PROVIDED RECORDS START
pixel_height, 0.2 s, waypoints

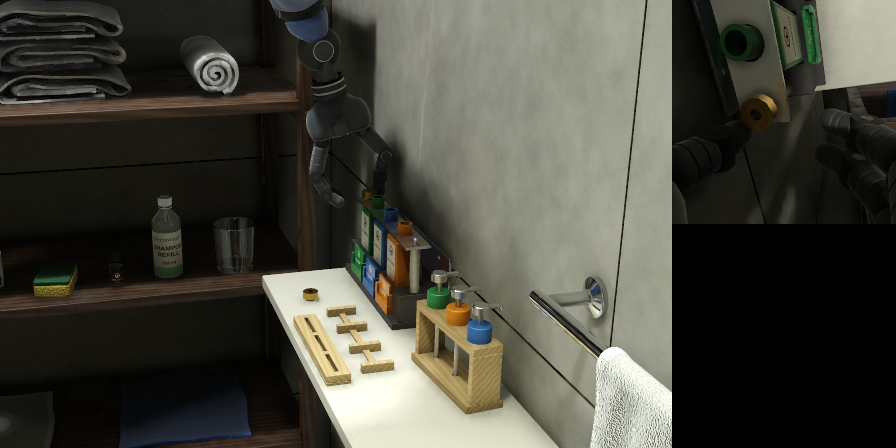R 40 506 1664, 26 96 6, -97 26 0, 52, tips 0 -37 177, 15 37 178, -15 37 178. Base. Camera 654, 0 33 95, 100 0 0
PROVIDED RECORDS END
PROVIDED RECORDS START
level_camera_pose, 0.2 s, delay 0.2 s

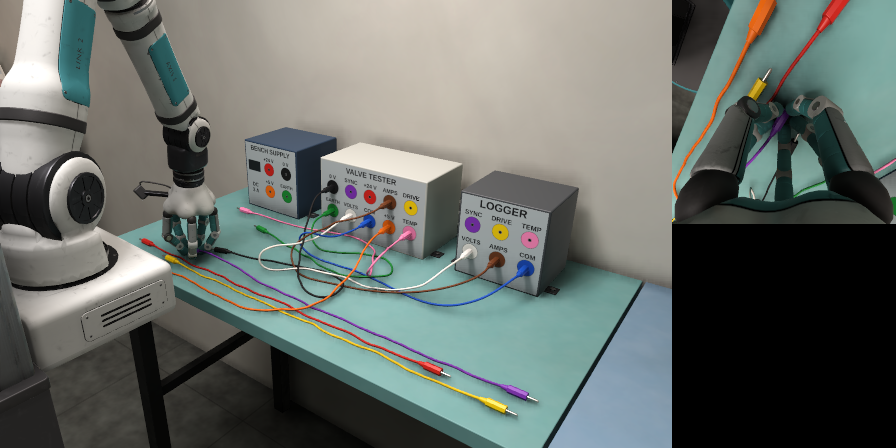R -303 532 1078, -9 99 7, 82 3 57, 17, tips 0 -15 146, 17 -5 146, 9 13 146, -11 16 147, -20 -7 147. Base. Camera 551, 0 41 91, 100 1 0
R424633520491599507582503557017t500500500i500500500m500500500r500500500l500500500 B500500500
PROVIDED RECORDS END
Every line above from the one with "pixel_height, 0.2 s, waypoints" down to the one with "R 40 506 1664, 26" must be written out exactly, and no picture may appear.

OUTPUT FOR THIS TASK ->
pixel_height, 0.2 s, waypoints

R 40 506 1664, 26 96 6, -97 26 0, 52, tips 0 -37 177, 15 37 178, -15 37 178. Base. Camera 654, 0 33 95, 100 0 0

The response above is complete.